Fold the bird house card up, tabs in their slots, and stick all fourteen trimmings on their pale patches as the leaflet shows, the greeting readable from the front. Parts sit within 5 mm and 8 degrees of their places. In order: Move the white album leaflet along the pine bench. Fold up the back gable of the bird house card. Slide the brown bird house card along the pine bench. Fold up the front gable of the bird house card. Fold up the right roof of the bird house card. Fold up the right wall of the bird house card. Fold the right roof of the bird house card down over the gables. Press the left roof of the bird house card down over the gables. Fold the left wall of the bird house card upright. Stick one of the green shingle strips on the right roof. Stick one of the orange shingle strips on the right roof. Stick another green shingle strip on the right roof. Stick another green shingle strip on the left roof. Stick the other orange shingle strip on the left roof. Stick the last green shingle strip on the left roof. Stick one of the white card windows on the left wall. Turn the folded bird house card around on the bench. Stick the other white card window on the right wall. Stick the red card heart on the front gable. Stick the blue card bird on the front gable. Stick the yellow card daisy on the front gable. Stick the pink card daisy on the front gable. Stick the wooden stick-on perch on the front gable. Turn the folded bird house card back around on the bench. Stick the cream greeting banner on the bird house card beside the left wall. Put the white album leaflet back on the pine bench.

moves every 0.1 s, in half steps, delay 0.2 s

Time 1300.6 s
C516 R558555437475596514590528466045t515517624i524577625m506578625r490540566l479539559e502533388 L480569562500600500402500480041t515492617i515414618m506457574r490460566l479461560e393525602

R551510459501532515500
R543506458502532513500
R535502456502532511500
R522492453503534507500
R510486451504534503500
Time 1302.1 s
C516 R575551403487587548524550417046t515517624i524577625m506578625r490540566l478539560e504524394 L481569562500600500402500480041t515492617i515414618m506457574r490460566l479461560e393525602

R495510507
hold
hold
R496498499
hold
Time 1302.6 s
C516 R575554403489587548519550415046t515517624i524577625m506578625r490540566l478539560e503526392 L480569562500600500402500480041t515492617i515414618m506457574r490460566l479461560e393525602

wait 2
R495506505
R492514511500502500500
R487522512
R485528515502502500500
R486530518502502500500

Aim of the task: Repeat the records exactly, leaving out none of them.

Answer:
Fold the bird house card up, tabs in their slots, and stick all fourteen trimmings on their pale patches as the leaflet shows, the greeting readable from the front. Parts sit within 5 mm and 8 degrees of their places. In order: Move the white album leaflet along the pine bench. Fold up the back gable of the bird house card. Slide the brown bird house card along the pine bench. Fold up the front gable of the bird house card. Fold up the right roof of the bird house card. Fold up the right wall of the bird house card. Fold the right roof of the bird house card down over the gables. Press the left roof of the bird house card down over the gables. Fold the left wall of the bird house card upright. Stick one of the green shingle strips on the right roof. Stick one of the orange shingle strips on the right roof. Stick another green shingle strip on the right roof. Stick another green shingle strip on the left roof. Stick the other orange shingle strip on the left roof. Stick the last green shingle strip on the left roof. Stick one of the white card windows on the left wall. Turn the folded bird house card around on the bench. Stick the other white card window on the right wall. Stick the red card heart on the front gable. Stick the blue card bird on the front gable. Stick the yellow card daisy on the front gable. Stick the pink card daisy on the front gable. Stick the wooden stick-on perch on the front gable. Turn the folded bird house card back around on the bench. Stick the cream greeting banner on the bird house card beside the left wall. Put the white album leaflet back on the pine bench.

moves every 0.1 s, in half steps, delay 0.2 s

Time 1300.6 s
C516 R558555437475596514590528466045t515517624i524577625m506578625r490540566l479539559e502533388 L480569562500600500402500480041t515492617i515414618m506457574r490460566l479461560e393525602

R551510459501532515500
R543506458502532513500
R535502456502532511500
R522492453503534507500
R510486451504534503500
Time 1302.1 s
C516 R575551403487587548524550417046t515517624i524577625m506578625r490540566l478539560e504524394 L481569562500600500402500480041t515492617i515414618m506457574r490460566l479461560e393525602

R495510507
hold
hold
R496498499
hold
Time 1302.6 s
C516 R575554403489587548519550415046t515517624i524577625m506578625r490540566l478539560e503526392 L480569562500600500402500480041t515492617i515414618m506457574r490460566l479461560e393525602

wait 2
R495506505
R492514511500502500500
R487522512
R485528515502502500500
R486530518502502500500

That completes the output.